Just get the example session, unpack it and run "maple samplesession.txt". This will run a small computation, it should be easy to change it to your needs.
Here is the content of "samplesession.txt":
# run with "maple samplesession.txt"
# read my (modified) puntos code
read(`puntos_maple`):
# the first point must be the origin!
U:=transpose(matrix( [
[1,0,0],
[1,-1,0],
[1,0,-1],
[1,0,1],
[1,1,2],
[1,1,3]
] ));
# this is a modified part of puntos.
# it calculates the flips and a seed triangulation, and then stops
# (without doing the tedious work, which is done a lot faster
# by my C++ version of it)
# Note that using symmetries to simplify the computation is not supported
grafo_step1:=
proc(ma)
local seed,raiz,i,cell:
global cocircuits,circuitos,gale,symmetry_moves;
symmetry_moves:=[]:
gale:=matrix(convert(kernel(ma),list)):
circo(gale):
circuitos:=cocircuits:
raiz:=get_a_triangulation(circuitos):
seed:={}:
for cell in raiz do
seed:=seed union {{$1..coldim(ma)} minus cell}:
od:
flipper( ):
chirotope(ma):
cheap_representative(seed,'q'):
end:
seed:=grafo_step1(U);
n:=coldim(U);
d:=rowdim(U);
# generate the input file for my program
# the variables seed,n,d,flips must be saved in that order!
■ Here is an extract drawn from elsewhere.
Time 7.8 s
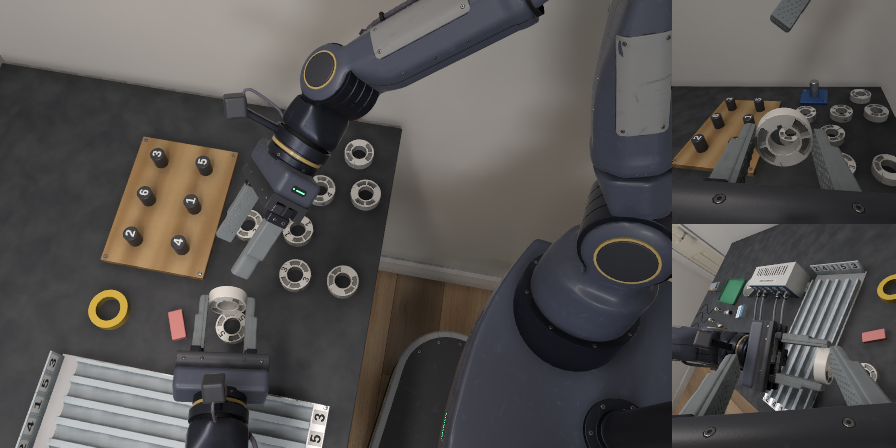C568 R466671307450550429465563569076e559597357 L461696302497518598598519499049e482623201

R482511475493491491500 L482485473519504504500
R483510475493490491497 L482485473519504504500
save(seed,n,d,flips,`puntos.input`);
# run the external program (the example is for unix)
# You could run it by hand and redirect the output to a file to
# let it run in the background
# if you changed the output to "only star triangulations"
# (see main.cc) origin must be first in U!
system( `puntos_cc` );
# read the generated result
# the simplices are enumerated as by the orden() function in puntos
read(`puntos.output`);
# now use the function reverse_orden() in my modified version of puntos
# to find the actual vertices for each simplex
out_triangs:=[]:
for triang in triangulations do
t:=map( i->reverse_orden(i,n,d), triang);
out_triangs := [op(out_triangs), t];
od:
nops(out_triangs);
save(U,out_triangs,`./triangulations`);
# finally quit
quit;
and it will generate the following output ("samplesession.output"):
|\^/| Maple V Release 4 (Humboldt-Universitaet zu Berlin)
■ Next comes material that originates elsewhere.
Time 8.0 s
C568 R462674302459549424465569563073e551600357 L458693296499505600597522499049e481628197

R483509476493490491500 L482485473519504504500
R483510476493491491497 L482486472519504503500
._|\| |/|_. Copyright (c) 1981-1996 by Waterloo Maple Inc. All rights
\ MAPLE / reserved. Maple and Maple V are registered trademarks of
<____ ____> Waterloo Maple Inc.
| Type ? for help.
# run with "maple samplesession.txt"
>
# read my (modified) puntos code
> read(`puntos_maple`):
Warning, new definition for Chi
Warning, new definition for maximize
Warning, new definition for minimize
Warning, new definition for basis
Warning, new definition for charpoly
Warning, new definition for fibonacci
Warning, new definition for norm
Warning, new definition for pivot
Warning, new definition for rank
Warning, new definition for trace
>
# the first point must be the origin!
> U:=transpose(matrix( [
> [1,0,0],
> [1,-1,0],
> [1,0,-1],
> [1,0,1],
> [1,1,2],
> [1,1,3]
> ] ));
[1 1 1 1 1 1]
[ ]
U := [0 -1 0 0 1 1]
[ ]
[0 0 -1 1 2 3]
>
# this is a modified part of puntos.
# it calculates the flips and a seed triangulation, and then stops
# (without doing the tedious work, which is done a lot faster
# by my C++ version of it)
# Note that using symmetries to simplify the computation is not supported
> grafo_step1:=
> proc(ma)
> local seed,raiz,i,cell:
> global cocircuits,circuitos,gale,symmetry_moves;
>
> symmetry_moves:=[]:
> gale:=matrix(convert(kernel(ma),list)):
> circo(gale):
> circuitos:=cocircuits:
> raiz:=get_a_triangulation(circuitos):
> seed:={}:
> for cell in raiz do
> seed:=seed union {{$1..coldim(ma)} minus cell}:
> od:
> flipper( ):
> chirotope(ma):
> cheap_representative(seed,'q'):
> end:
>
> seed:=grafo_step1(U);
bytes used=1000080, alloc=851812, time=0.06
I have computed, 1
I have computed, 2
I have computed, 3
I have computed, 4
I have computed, 5
I have computed, 6
I have computed, 7
I have computed, 7
I have computed, 8
I have computed, 9
I have computed, 9
I have computed, 9
I have computed, 9
I have computed, 10
I have computed, 11
this polytope has, 0, facets
bytes used=2000324, alloc=1310480, time=0.12
seed := [11, 15, 17, 20]
>
> n:=coldim(U);
n := 6
> d:=rowdim(U);
d := 3
>
# generate the input file for my program
# the variables seed,n,d,flips must be saved in that order!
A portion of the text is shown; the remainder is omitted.